Gold supply from recycled materials may fall as much as 25% in 2013 from 1,600 metric tons in 2012 as this year’s slump, set to be the biggest since 1997, deters holders from selling the metal, Marcus Grubb, managing director of investment research at the World Gold Council in London, said in an interview this week. Central banks will add about another 400 tons to gold reserves this year after buying almost 535 tons last year, the most since 1964, he said.
The central-bank buying won’t be enough to prevent further declines, Goldman Sachs Group Inc. wrote in a July 24 report. Prices will probably trade near $1,300 until the end of this year before dropping to $1,050 by December 2014 on a stronger U.S. economy and reduced monetary policy, the bank estimates.
Bullion fell in eight of the previous nine months because the unprecedented money printing by central banks that helped push U.S. equities to a record failed to spur inflation.
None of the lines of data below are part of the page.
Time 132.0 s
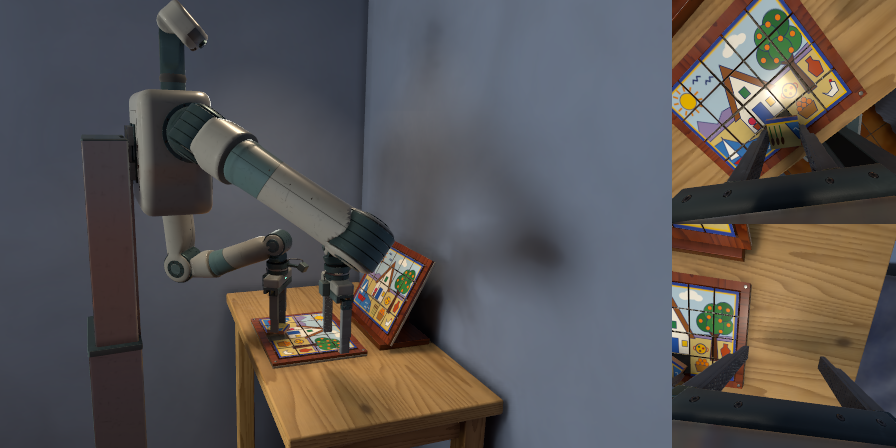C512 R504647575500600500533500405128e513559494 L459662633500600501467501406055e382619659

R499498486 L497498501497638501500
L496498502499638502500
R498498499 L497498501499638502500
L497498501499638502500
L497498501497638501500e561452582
Gold will slip to $1,200 by the end of September, averaging $1,000 next year and $840 in 2015, ABN Amro Group NV said yesterday.
“The demand from the physical side is not enough to be able to support prices,” said Nicholas Thompson, executive director at Morgan Stanley Wealth Management. “A stronger dollar coupled with the strength in the equity market and higher real interest rates will keep a cap on gold prices. There is no real catalyst for prices to rise.”
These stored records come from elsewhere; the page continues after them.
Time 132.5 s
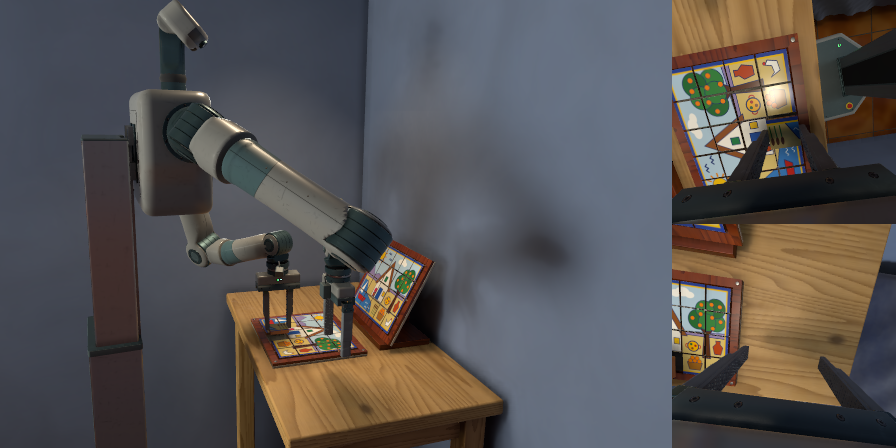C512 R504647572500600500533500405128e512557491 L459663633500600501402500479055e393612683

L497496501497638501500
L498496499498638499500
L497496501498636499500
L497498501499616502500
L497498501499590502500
Hedge funds and other large speculators cut bets on higher prices by 72% since October, holding a net-long 55,535 contracts on July 16, U.S. Commodity Futures Trading Commission data show. Bullish wagers reached a six-year low of 31,197 contracts on June 25. Investors sold 662 tons from ETPs this year, wiping $57.5 billion from the value of the funds, data compiled by Bloomberg show. Holdings reached 1,969.88 tons on July 25, the lowest in more than three years.
Billionaire John Paulson owns the largest stake in the SPDR Gold Trust, the biggest bullion ETP. His PFR Gold Fund slid 23% in June, extending this year’s loss to 65%. The slump is also hurting miners. Newcrest Mining Ltd., Australia’s top gold producer, said in June it will write down the value of its assets by as much as A$6 billion ($5.5 billion).
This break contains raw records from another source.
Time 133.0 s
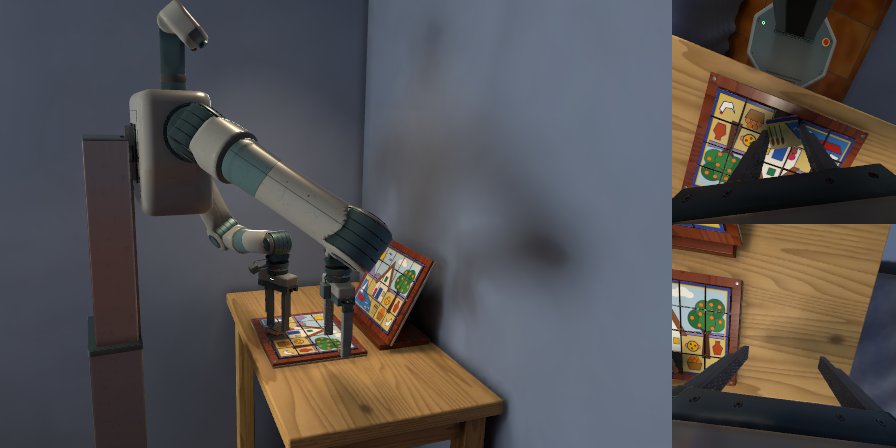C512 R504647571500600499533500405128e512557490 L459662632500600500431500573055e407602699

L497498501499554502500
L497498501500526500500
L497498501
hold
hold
Gold dropped below the level that some producers need to break even this year, leading some banks, including UniCredit SpA, to anticipate contracting supply in the next several years that may help halt the retreat. Credit Suisse Group AG forecasts prices will average $1,180 next year and $1,200 in 2015, and predicts a long-term price of $1,300.
The slump of as much as 39% from the 2011 all-time high is less than the 65% plunge in the 2 1/2 years following the then-record price of $850 set in January 1980. Former U.S. President Richard Nixon severed the dollar peg to gold in 1971 and the government lifted curbs on citizens owning gold at the end of 1974.